Un escritor se sienta frente a cien personas en un bar y comienza a contar historias que, si no fueran ciertas, parecerían inventadas. Eso es "Parece mentira", un recital de cuentos de Hernán Casciari en Antares Pilar. Una noche íntima y cercana, donde relatos reales suenan imposibles y otros, por desgracia o suerte, realmente ocurrieron.
Los cuentos serán un poco a la carta.
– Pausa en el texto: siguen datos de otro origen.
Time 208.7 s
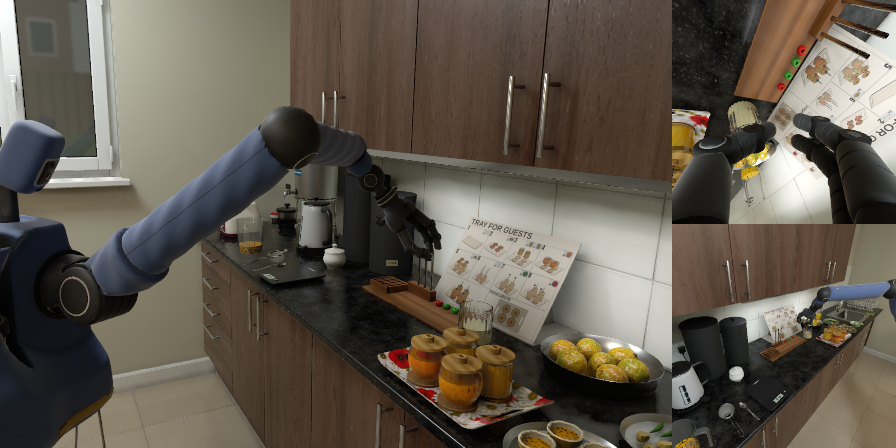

Habrá un menú de historias con diferentes climas y accidentes: algunas graciosas, otras trágicas, y algunas tan raras que te harán levantar la mano para preguntar si de verdad pasaron. Y la respuesta, casi siempre, será la peor: sí.
No es una obra de teatro tradicional, ni una lectura solemne, ni una charla de escritor. Es una performance narrativa en vivo: Casciari elige, improvisa, recuerda y exagera lo justo, convirtiendo cada cuento en una pequeña escena compartida. Con solo cien personas, todo ocurre cerca: la voz, la mesa, el vaso, las risas y el silencio repentino. En "Parece mentira", el público no observa desde lejos; se sumerge en el clima de cada historia como quien se acerca a una mesa donde alguien está por contar algo que no debería contar.
Ricardo Piglia escribió: «Narrar es como jugar al póker: el secreto consiste en parecer mentiroso cuando estás diciendo la verdad». Esa frase podría ser el lema de la noche. Los cuentos de este recital se basan en hechos reales, pero avanzan con la lógica torcida de las mejores ficciones: casualidades exageradas, finales inesperados y personajes que no se pueden inventar porque ningún escritor se animaría.